Thames Street, London

Thames Street, now divided into Upper Thames Street and Lower Thames Street is a street in London. It runs north shore of the Thames from Blackfriars by the City of London and is close to the Tower of London on the Byward Street. For the first time it is mentioned in the year 1013, Samuel Pepys speaks of it in his diary. Since an expansion in the 1960s runs on her cross-country road A3211. The boundary between Upper and Lower Thames Street runs under the crossing under the London Bridge. The street is the longest in the City of London. The Thames Street is closely associated with the London's maritime trade. Since the time of the Romans there were docks and warehouses.

History

Due to its central location on the Thames, there are still many testimonies of English history. In the Thames Street there was the Roman house, from which a continuous use until the 5th century is known. In the 19th and 20th centuries, its vaults were still accessible by the London Coal Exchange, until it was destroyed in 1962. In the 4th century was in the street the largest collection of Christian churches in the city.
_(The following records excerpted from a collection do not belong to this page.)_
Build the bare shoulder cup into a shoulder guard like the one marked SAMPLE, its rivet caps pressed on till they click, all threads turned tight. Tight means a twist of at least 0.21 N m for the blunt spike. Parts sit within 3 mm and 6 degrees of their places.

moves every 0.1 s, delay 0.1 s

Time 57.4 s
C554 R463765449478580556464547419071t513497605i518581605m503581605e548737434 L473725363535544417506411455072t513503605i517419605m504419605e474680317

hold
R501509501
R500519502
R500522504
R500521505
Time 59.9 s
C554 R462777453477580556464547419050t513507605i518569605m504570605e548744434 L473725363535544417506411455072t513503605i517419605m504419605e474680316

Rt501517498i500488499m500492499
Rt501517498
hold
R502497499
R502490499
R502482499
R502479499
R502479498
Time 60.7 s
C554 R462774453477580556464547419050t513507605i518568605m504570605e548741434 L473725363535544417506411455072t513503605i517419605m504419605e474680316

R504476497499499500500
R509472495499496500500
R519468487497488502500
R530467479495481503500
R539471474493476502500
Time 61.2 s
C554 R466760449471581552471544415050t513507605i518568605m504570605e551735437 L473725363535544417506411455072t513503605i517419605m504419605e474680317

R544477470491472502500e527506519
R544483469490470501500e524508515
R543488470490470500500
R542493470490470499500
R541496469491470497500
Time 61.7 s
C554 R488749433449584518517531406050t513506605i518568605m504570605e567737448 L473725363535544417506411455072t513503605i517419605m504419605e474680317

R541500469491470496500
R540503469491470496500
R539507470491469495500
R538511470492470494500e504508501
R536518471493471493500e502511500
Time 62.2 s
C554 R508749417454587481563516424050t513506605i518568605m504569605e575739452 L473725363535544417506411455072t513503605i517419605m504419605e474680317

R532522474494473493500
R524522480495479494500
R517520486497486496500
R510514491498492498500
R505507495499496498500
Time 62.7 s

In the 17th century stood in the Thames Street numerous warehouses, in which, inter alia, oil, hemp, flax, pitch, and tar were. When the Great Fire of London of 1666, the incipient fire spread to the Thames Street and its warehouses, it became the uncontrollable conflagration.

Important buildings

  • Tower of London. Lower Thames Street,
  • Old Billingsgate Market. Lower Thames Street, place where the Roman port Londinium was, as here, the Anglo-Saxons in the 9th century a port built. Also, the first known wholesale market of the city.
  • Custom House, City of London. In addition to the Old Billingsgate Market. Served in various forms for many centuries for the collection of import duties.
  • St Michael Paternoster Royal. Upper Thames Street, Church of Christopher Wren built after the fire of London.
  • All Hallows -the -Great. Church.
  • St Magnus the Martyr, Lower Thames Street. Church by Christopher Wren.
  • St Botolph Billingsgate, cemetery. Related destroyed church in the Fire of London and not rebuilt.

Reception

As a central thoroughfare in central London, the Thames Street dipped repeatedly in British literature. Kate Nickleby from the Charles Dickens novel Nicholas Nickleby goes through the Thames Street to work. The stories of Sherlock Holmes play repeatedly in the maze of streets at the Thames Street or on this myself. In T.S. Eliot's poem The Waste Land are several lines of Thames Street and past St Magnus the Martyr Church in mind:

At the time of Eliot wrote the poem, Billingsgate Market was still active, and especially fishermen and fishmongers from his environment populated the Lower Thames Street. Since its development in the 1960s, the road is known primarily for steady traffic and associated noise.